FAQ: Google’s Popular Products and how to increase your organic product visibility
How to get your products eligible, make your listings more competitive and measure traffic from Popular Products.
Here is everything you need to know about Google’s Popular Products section.
What is Popular Products?
This is a mobile-only showcase of product listings that appear for search queries such as “men’s winter coats.”
Typically six products will show, with the option to see “More products.” Users can also use filter bubbles to refine the products shown.
Users can click on a product to learn more on a Google-hosted product page that includes product ratings and reviews and opt to “Browse similar products.” If a product is carried by multiple retailers, users will also see a list of stores with pricing and options.
Clicking on a store link takes the user directly to that product detail page on the retailer’s website where they can complete the purchase.
What types of products are eligible?
For now, this feature is only available for apparel and fashion products.
Is it paid or organic?
Organic. This is totally separate from the paid Google Shopping ads.
How can I rank in Popular Products?
The Popular Products feature relies on tools you may already be using for your Shopping campaigns and rich results: product feeds and product schema.
Submitting via Google Merchant Center. Google’s Merchant Center tool lets retailers upload store and product data. It now powers product visibility for both paid and organic results. You do not need to buy ads to use this tool. Create a product feed with all the necessary product information and upload it to Merchant Center.
The required product attributes for your feed include:
id
title
description
link
image_link
price
brand
gtin
The availability
attribute is also recommended to indicate whether an item is in-stock.
Using Schema markup. You can also add product schema to your product pages. You’ll need to fill in the following properties:
image
name
review
oraggregateRating
oroffers
Google also recommends using the brand
, description
, sku
and global identifier properties as well.
How can I optimize for Popular Products?
There are also other considerations that may increase the likelihood that your items show up in the Popular Products section.
Product titles. “Having a keyword rich title will help,” says Mike Wojciechowski, senior director at Tinuiti. “If a search triggering this new format is ‘women’s sweatpants’ and your product title is ‘Weekender Pants,’ you’re less likely to win a spot in the carousel. Include relevant keywords in your schema markup and your product advertising data feed.”
Product reviews. For more generic searches, reviews are featured very prominently in this format, Wojciechowski notes. “It would be a good idea to audit the process of how you’re submitting product reviews to Google and what third-party services you’re using to do this.”

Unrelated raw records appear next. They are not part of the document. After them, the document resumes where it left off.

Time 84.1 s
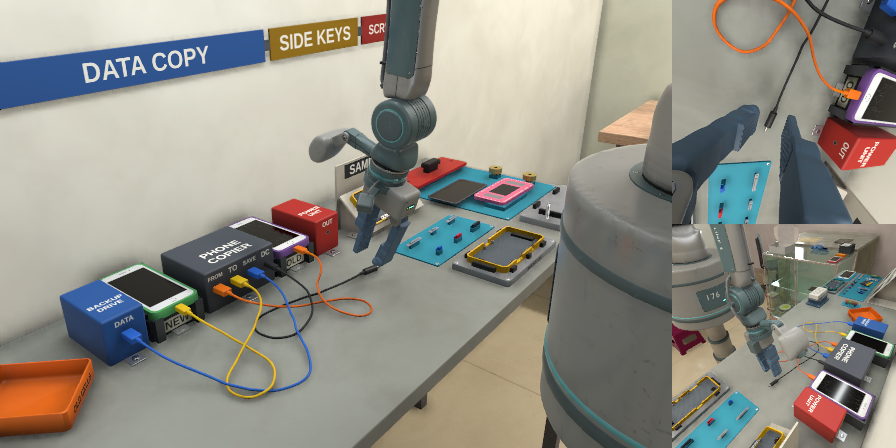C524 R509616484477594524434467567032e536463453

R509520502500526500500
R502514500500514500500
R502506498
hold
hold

Pricing. Setting your price competitively may also help increase impressions and clickthrough rate, particularly for brands competing with their own resellers, Wojciechowski says.

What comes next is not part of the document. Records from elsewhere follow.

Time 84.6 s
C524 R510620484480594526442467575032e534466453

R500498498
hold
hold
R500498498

Options. Pricing certainly matters when you’re competing against multiple retailers, but having additional colors, for example can help set you apart — or at least keep you on level footing with the competition. Take this example, all but one of the retailers listed offers “+2 colors” for this item:
Can I measure traffic from Popular Products?
Measurement isn’t exactly straightforward, yet.

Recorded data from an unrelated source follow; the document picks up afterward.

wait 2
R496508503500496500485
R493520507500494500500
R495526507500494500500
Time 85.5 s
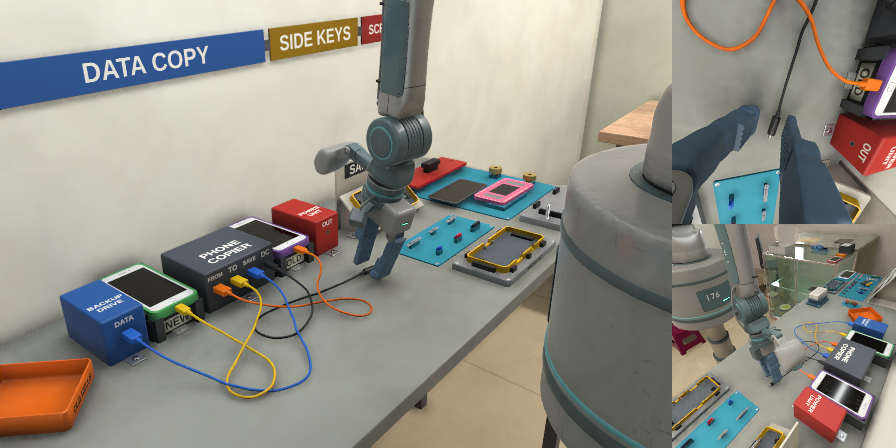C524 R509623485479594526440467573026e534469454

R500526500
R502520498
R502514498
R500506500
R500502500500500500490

“The best way to measure traffic from Popular Products is to use Google Search Console,” says Wojciechowski.
Last year, Google added product results filters to its Search Console performance report; however, it has yet to include a specific filter for Popular Products results.
“You can filter for the types of generic unbranded head term queries that might trigger a Popular Products carousel to show (i.e., ‘down jackets,’ ‘best women’s dresses,’ ‘kids backpacks,’ etc.),” Wojciechowski recommends as a possible workaround.
“Theoretically, you could set up a way to track Popular Products via URL parameters,” he added. “If your PLA [product listing ads] URL is: ‘https://www.example.com/down-jacket.html?referral=shoppingfeed’ you can look for ‘URL contains referral=shoppingfeed’ in your organic search performance reports and hack together a report to show what kind of traction you are getting from this new carousel format.”